What single digit numbers besides 1 divide evenly into both 24 and 96? List your responses in order from the lowest to highest number .
To find the single digit numbers that divide evenly into both 24 and 96, we need to check all the numbers from 2 to 9 (since 1 is not included in the given question). Let's go through each number one by one:
2: We divide 24 by 2, and we get 12. When we divide 96 by 2, we get 48. So, both 24 and 96 are divisible by 2.
3: If we divide 24 by 3, we get 8 (with a remainder).
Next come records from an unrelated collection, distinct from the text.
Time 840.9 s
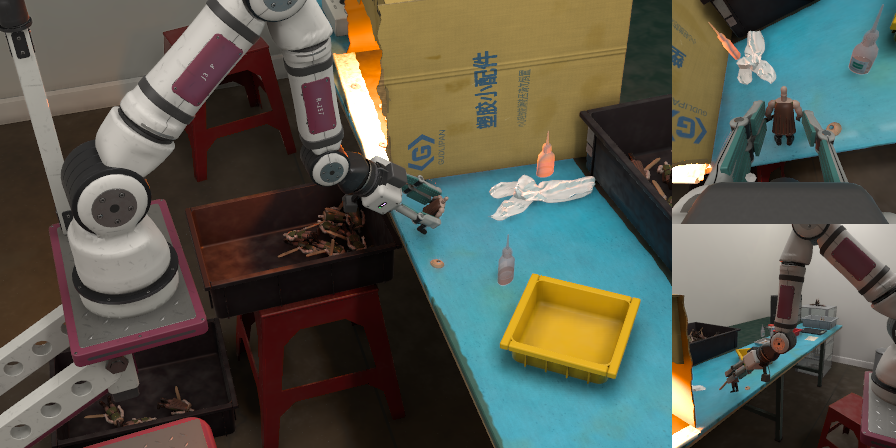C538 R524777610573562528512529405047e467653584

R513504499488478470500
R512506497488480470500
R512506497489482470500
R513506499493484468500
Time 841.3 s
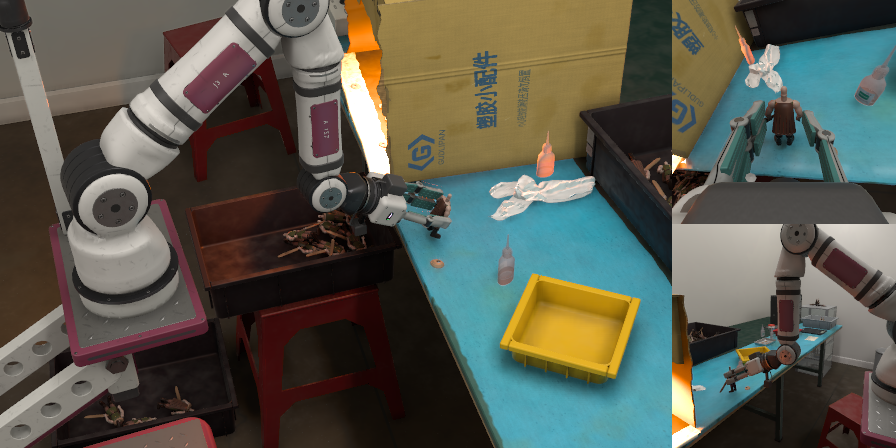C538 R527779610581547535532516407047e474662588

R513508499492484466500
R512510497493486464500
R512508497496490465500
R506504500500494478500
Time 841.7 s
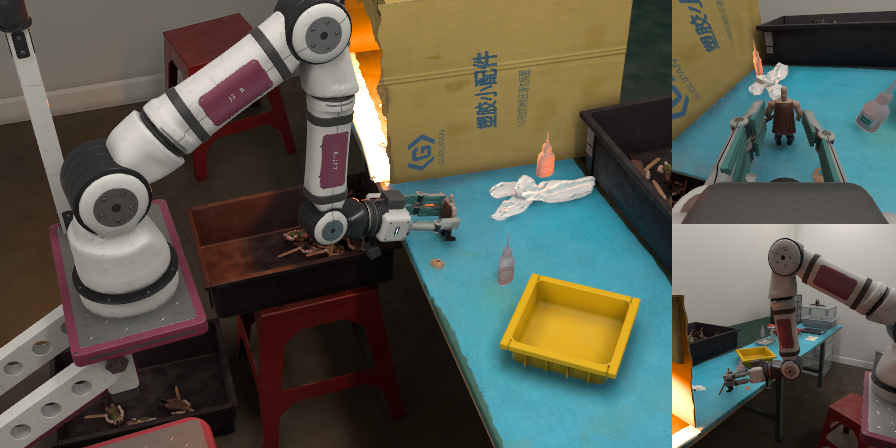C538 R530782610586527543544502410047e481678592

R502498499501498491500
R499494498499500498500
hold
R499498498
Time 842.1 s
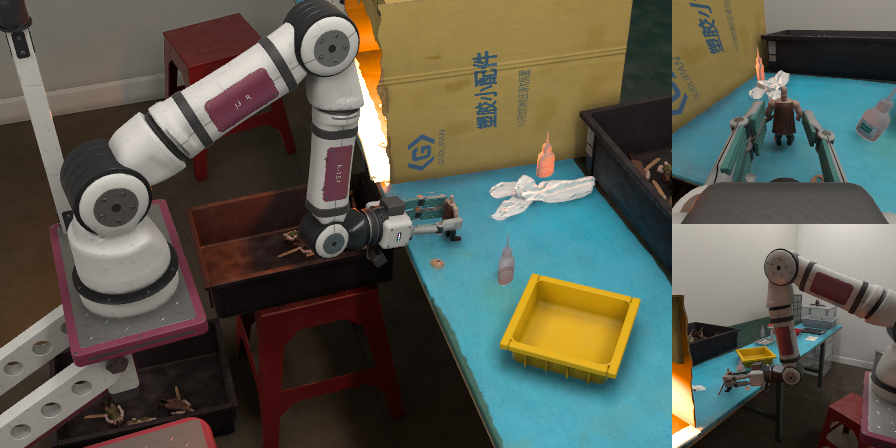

But if we divide 96 by 3, we get 32 (no remainder). So, 3 does not divide evenly into both 24 and 96.
4: When we divide 24 by 4, we get 6 (with no remainder). Similarly, dividing 96 by 4 gives us 24. Thus, both 24 and 96 are divisible by 4.
5: Neither 24 nor 96 are divisible by 5, so 5 does not divide evenly into both numbers.
6: We have already established that 24 is divisible by 2 and 4. Dividing 96 by 6 yields 16 (no remainder). Therefore, both 24 and 96 are divisible by 6.
7: Both 24 and 96 are not divisible by 7, so 7 does not divide evenly into either number.
8: While 24 is not divisible by 8, 96 is divisible by 8 since dividing it by 8 gives us 12 (with no remainder).
9: Neither 24 nor 96 are divisible by 9, so 9 does not divide evenly into either number.
Therefore, the single digit numbers that divide evenly into both 24 and 96 are 2, 4, 6, and 8. Listing them in ascending order, we have: 2, 4, 6, 8.